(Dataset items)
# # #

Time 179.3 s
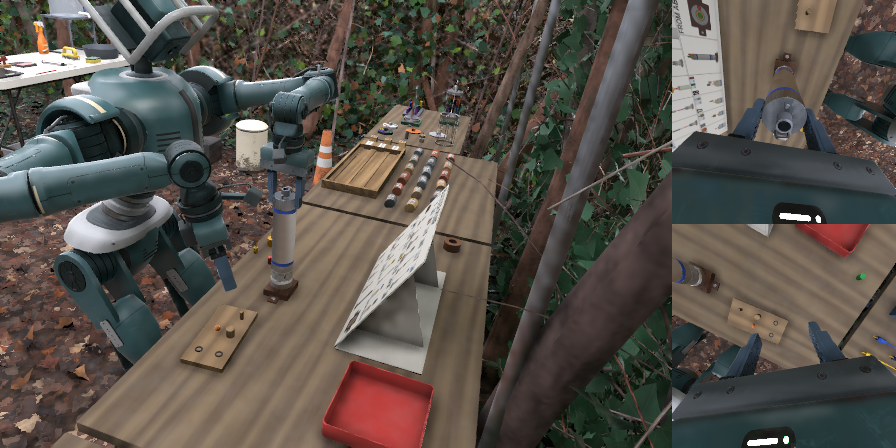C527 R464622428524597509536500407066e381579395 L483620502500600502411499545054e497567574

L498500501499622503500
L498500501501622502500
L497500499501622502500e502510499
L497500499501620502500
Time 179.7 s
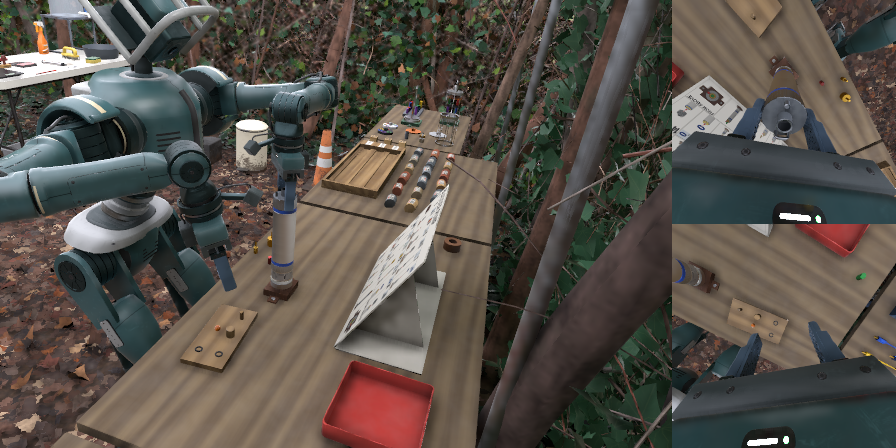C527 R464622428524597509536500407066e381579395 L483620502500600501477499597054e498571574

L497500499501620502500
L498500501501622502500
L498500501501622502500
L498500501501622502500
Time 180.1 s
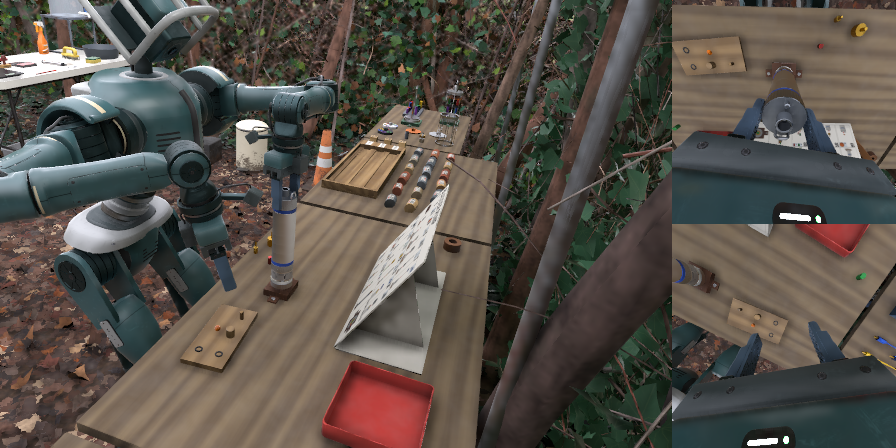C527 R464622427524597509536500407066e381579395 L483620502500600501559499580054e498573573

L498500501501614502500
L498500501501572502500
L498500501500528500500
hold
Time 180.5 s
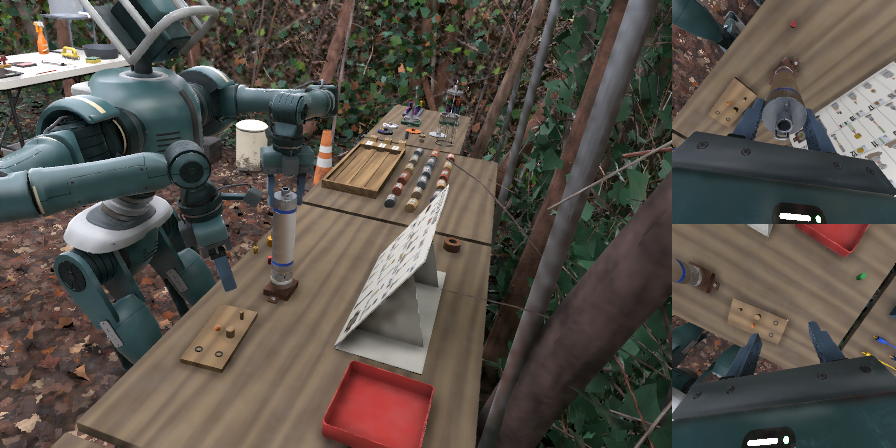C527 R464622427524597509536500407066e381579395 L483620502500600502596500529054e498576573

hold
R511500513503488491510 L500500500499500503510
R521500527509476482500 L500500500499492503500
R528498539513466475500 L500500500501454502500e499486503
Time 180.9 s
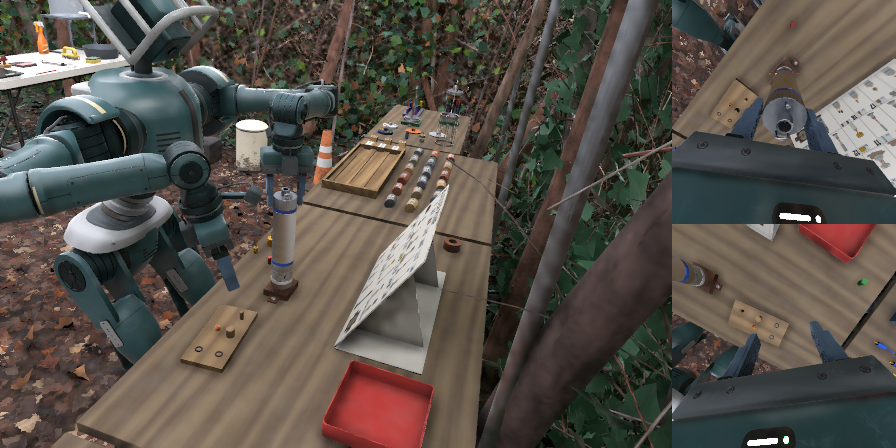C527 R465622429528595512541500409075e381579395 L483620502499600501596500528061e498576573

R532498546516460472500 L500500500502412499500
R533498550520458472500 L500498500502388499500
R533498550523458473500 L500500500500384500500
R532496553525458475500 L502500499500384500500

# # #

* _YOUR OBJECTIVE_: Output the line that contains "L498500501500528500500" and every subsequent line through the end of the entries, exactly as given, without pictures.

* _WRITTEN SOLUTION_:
L498500501500528500500
hold
Time 180.5 s
C527 R464622427524597509536500407066e381579395 L483620502500600502596500529054e498576573

hold
R511500513503488491510 L500500500499500503510
R521500527509476482500 L500500500499492503500
R528498539513466475500 L500500500501454502500e499486503
Time 180.9 s
C527 R465622429528595512541500409075e381579395 L483620502499600501596500528061e498576573

R532498546516460472500 L500500500502412499500
R533498550520458472500 L500498500502388499500
R533498550523458473500 L500500500500384500500
R532496553525458475500 L502500499500384500500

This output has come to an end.